Comment expliquer que des pilleurs de richesses et vils meurtriers aient pu mettre en œuvre des systèmes d’organisation proches d’une démocratie participative ? Cela tient sans doute en grande partie à la situation particulière de la piraterie. La mer est un milieu hostile et y naviguer n’est pas sans danger. Tout l’équipage est littéralement sur le même bateau. Il faut donc s’organiser en bonne intelligence pour adopter des règles de vie communes. Les prises de décision ne doivent pas pouvoir être systématiquement contestées. Quoi de mieux pour y parvenir que de permettre à chacun de donner son avis et son consentement au point de se lier par un contrat tel qu’un Code des pirates ? Cette organisation particulière, liée à la navigation, se retrouve aussi dans le monde numérique. Notamment dans les communautés de logiciels libres qui se forment depuis les années 1980. Elles fonctionnent aussi à travers des mécanismes de prise de décision par consensus, comme c’est le cas dans le Bitcoin. Grâce aux technologies qui ont permis de conquérir les mers, les pirates ont expérimenté un monde libre où les règles qui s’appliquent sur la terre ferme ne sont pas forcément les mêmes. Il y a une soif de l’aventure, un désir brûlant de découvrir des trésors, de nouvelles terres, et de s’émanciper de l’ordre établi.
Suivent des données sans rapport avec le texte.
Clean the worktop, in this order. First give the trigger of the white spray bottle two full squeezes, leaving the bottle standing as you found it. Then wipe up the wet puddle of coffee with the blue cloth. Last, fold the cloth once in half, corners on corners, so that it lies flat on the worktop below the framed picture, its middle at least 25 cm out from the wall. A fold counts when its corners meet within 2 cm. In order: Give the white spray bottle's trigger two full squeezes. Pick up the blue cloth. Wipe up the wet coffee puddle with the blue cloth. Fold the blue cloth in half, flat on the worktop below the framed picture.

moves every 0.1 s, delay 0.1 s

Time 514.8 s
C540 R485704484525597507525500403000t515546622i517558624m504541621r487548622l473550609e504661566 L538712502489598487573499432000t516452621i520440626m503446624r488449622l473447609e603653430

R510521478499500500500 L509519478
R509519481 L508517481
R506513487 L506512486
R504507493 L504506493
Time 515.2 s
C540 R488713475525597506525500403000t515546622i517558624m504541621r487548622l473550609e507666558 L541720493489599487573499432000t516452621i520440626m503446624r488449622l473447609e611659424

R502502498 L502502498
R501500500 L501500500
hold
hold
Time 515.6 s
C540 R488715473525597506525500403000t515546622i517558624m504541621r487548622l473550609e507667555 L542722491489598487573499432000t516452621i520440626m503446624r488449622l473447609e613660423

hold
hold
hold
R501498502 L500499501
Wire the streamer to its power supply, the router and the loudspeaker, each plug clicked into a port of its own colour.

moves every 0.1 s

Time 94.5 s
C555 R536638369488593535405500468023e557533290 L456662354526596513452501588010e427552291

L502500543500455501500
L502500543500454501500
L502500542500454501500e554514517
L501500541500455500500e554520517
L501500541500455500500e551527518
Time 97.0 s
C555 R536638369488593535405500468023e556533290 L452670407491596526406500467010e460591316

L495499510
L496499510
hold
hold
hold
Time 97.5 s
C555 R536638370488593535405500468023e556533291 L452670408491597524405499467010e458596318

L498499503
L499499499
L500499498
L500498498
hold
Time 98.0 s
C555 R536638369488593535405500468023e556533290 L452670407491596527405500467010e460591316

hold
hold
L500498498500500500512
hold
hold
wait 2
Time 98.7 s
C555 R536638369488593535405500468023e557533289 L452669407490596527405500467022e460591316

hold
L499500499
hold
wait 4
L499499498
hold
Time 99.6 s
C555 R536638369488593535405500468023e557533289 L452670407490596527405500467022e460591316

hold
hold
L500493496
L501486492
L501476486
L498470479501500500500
Le pirate du numérique vit le même désir.

Le terme de pirate a pourtant et surtout une connotation négative. Attribué par l’establishment, il qualifie les personnes qui ont adopté un mode de vie en désaccord avec les lois et les règles du moment. Malgré cet aspect péjoratif, ce qualificatif a été repris par les premiers concernés qui sont allés jusqu’à le revendiquer. Sur internet, le phénomène est similaire. Au départ, pirate désigne quelqu’un qui vole des fichiers et ne respecte pas la propriété intellectuelle. L’industrie de la musique et des films a employé ce mot pour désigner ces individus qui s’échangent librement des fichiers. Mais internet est comme un nouveau continent, voire comme un océan. C’est un monde libre que des millions d’individus explorent quotidiennement. Des nouveaux modes d’organisation y sont expérimentés. Des technologies y sont constamment découvertes. Dans un Nouveau Monde où les règles du monde physique peinent à s’appliquer, les pirates se multiplient.